Nevermind that the taxi industry is not public, and only services the most profitable routes to the exclusion of all others. That's crazy enough as it is, but you see: the government's "No car day" encourages crime.

To start with: something like 50% of drivers in South Africa don't have licenses, and a scary number of those that do, bought them. (Unfortunately I can't link you to the appropriate article, I hate IOL's search engine, and it hates me.) And then add in the totally unfounded opinion that the Taxi industry is more likely to have illegal no licenses than your run of the mill motorist.

And the government knows this.

Then you have the taxi's themselves, they're falling to pieces.

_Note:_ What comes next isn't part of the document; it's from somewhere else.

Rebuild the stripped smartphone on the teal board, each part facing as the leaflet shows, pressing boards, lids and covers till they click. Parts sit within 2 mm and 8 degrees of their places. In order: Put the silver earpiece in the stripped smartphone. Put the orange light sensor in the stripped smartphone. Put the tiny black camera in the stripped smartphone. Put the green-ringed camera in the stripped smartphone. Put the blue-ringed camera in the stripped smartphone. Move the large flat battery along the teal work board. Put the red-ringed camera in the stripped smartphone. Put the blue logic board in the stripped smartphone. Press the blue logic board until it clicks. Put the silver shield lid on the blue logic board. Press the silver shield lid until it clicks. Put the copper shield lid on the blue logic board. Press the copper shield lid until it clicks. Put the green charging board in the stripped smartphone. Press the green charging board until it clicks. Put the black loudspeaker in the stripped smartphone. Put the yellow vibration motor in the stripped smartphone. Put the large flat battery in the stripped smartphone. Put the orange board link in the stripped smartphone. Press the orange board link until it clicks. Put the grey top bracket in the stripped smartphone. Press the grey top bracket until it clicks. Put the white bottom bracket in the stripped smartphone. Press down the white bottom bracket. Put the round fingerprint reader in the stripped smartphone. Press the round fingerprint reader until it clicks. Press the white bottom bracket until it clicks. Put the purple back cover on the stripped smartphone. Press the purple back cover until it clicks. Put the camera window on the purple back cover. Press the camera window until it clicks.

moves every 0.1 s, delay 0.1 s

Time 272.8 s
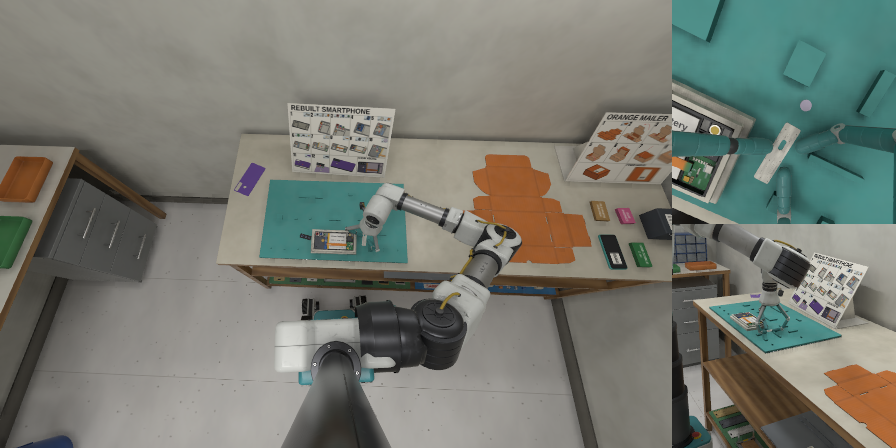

Take the steering wheel out, whatever. They're unroadworthy in many instances. But it's okay, you can bribe the police and keep rolling. Again, the government knows this.

And the taxi industry? They take in millions of rands of profit a year (they are cited as the most impressive most apartheid business story). And they pay no taxes. The government knows this too.

So basically, "No car day" was asking you to aid in a plethora of different illegal industries (for the slow: the driver license fraud, bribery of police officials and dodging of taxes. Not to mention that rather "curious" justice the taxi unions exert on any rivals.)

All hail our wise and noble leaders.

Right, and now to totally break from crazy theories (warning, sarcasm), I bring you Europe's first pyramid. The dating proposed sounds a little weird, but hey: cool.